1.What is the cardinality of A?

2.How many numbers in A give 2 as the remained of division by 3.

Homework Equations


The Attempt at a Solution



1. My thinking was like this

How many multiples of 3 are from 1 to 6000. Well 6000/3 = 2000. How many multiples of 7? Well 6000/7 = 857. How many multiples of 7 are also multiples of 3? I would say 2000 / 7 = 285 that is in that 2000 multiples of 3 , 285 multiples are multiples of 7 aswell. That gives

+2000 multiples of 3
+857 multiples of 7 -285 multiples of 7 that are multiples of 3 aswell

that gives a total of 2572 numbers

now to put !divison by 105 into picture. Soo they must not be multiples of 105. We just substract multiples of 105, right? that is 2572 / 105 = 24, that is

the cardinality of A is 2572 - 24 = 2548.

Is any of the above correct or even close to a solution?

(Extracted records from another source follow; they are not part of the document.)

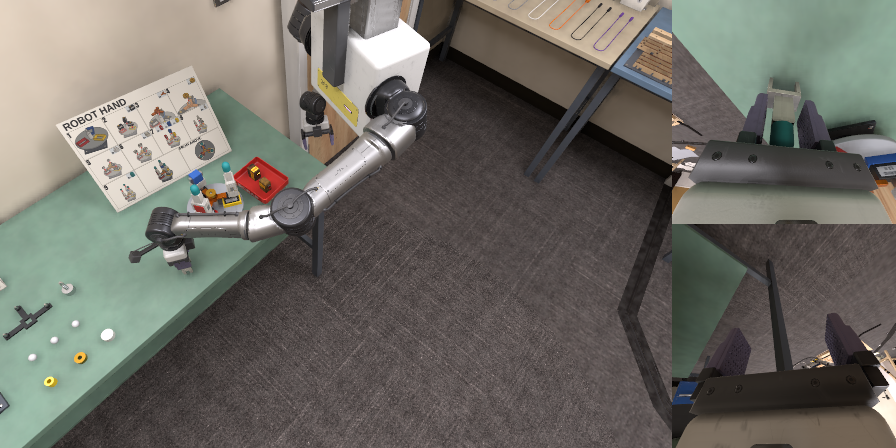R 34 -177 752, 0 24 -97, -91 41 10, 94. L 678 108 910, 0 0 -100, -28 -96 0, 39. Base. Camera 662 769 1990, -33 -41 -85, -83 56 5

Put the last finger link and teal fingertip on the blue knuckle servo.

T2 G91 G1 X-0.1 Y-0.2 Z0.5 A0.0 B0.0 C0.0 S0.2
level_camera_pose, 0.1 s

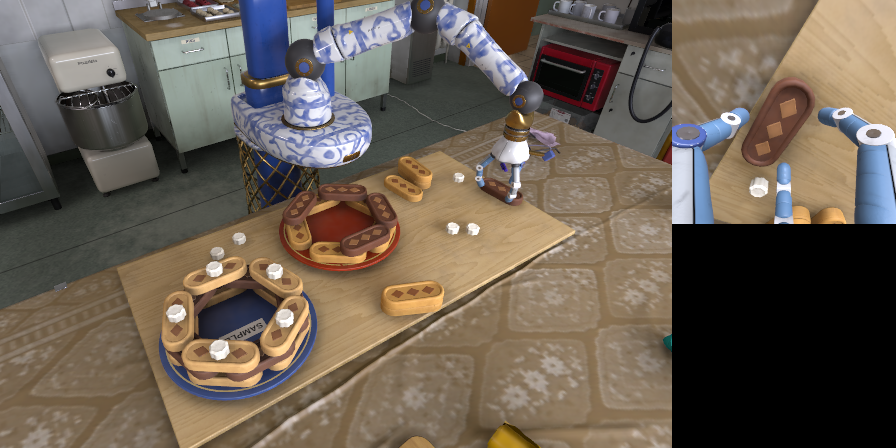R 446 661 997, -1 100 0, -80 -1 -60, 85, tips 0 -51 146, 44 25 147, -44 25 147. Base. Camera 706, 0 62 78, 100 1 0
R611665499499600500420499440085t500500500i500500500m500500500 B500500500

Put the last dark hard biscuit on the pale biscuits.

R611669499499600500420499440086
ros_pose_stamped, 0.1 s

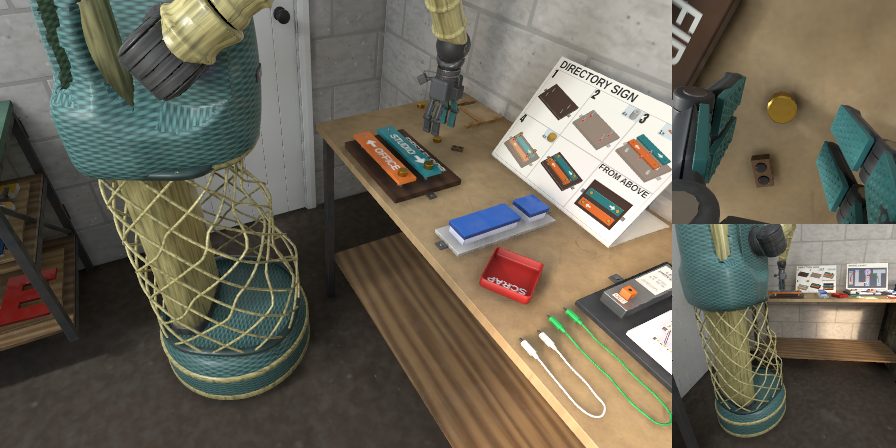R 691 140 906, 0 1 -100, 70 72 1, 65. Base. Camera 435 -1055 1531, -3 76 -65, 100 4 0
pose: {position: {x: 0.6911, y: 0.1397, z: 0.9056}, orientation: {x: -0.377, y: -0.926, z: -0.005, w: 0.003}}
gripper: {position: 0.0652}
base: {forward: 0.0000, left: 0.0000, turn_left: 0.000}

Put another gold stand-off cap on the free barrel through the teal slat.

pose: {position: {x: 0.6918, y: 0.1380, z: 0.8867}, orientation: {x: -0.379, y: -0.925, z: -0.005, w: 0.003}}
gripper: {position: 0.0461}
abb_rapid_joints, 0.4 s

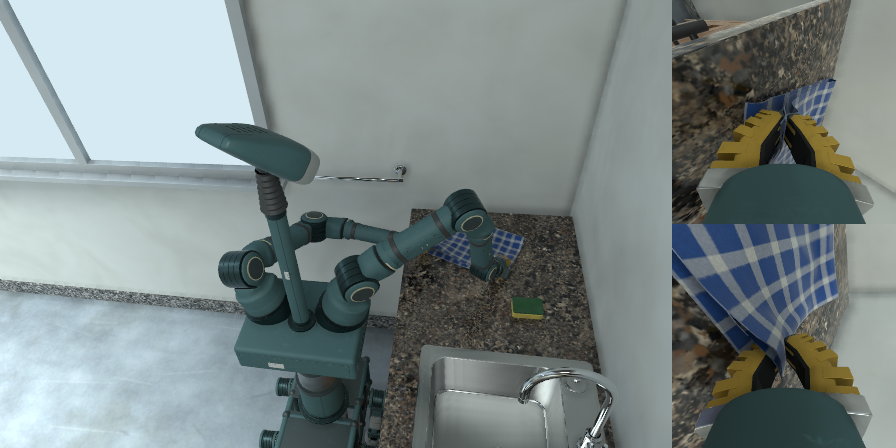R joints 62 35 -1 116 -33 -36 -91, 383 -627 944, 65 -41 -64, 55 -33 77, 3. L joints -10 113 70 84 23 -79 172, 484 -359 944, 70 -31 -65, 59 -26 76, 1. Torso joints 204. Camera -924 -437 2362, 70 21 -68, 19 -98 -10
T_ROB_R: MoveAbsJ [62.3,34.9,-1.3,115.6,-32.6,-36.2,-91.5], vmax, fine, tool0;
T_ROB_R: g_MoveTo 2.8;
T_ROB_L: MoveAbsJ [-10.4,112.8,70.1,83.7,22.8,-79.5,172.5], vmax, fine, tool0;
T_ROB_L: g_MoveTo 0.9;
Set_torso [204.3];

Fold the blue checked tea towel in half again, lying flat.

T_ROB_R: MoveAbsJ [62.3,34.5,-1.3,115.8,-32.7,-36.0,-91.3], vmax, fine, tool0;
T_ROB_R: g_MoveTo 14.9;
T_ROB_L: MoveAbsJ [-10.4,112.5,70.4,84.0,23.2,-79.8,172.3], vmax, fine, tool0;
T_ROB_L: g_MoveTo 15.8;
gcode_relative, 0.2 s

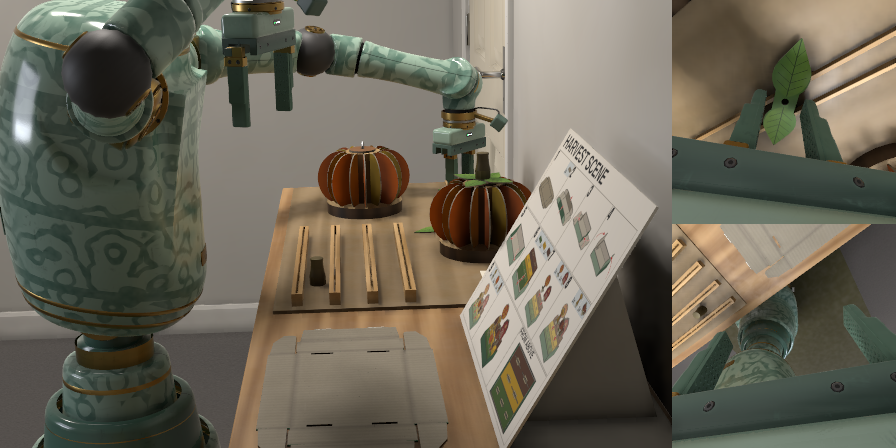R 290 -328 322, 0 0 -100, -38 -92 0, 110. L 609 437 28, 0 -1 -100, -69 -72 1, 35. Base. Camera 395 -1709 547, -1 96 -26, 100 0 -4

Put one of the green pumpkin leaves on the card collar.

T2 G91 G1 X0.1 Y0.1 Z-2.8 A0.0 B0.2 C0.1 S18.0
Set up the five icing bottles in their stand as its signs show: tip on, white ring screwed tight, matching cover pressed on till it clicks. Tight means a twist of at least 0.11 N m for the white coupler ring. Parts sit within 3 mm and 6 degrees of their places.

Now for the second part my thinking is like this, what do we have in those 2548 numbers, well we have something like this multiples of 3 and 7 but not 105. Now multiples of 3 will ofcorse not give the proper remainder, now for 7,

7 // remainders 3*2 + 1 rem 1
14 // rem 2
21 // 0
28 // 1
35 // 2
42 // 0
49 // 1
56 // 2
63 // 0

Now I noticed a pattern that multiples of 7 that give remainder 2 have a pattern, meanin starting from 2nd multiple which gives 2 as a remainder then every 2*k + 1 multiple gives 2 as the remainder. Meaning if I take 3 successive multiples of 7 one of them is guarantted to give 2 as the remainder. Meaning if there are 572 multiples of 7 (not multiples of 3) then there are 572 / 3 = 190 that will give 2 as the remainer.

Any good? At least close?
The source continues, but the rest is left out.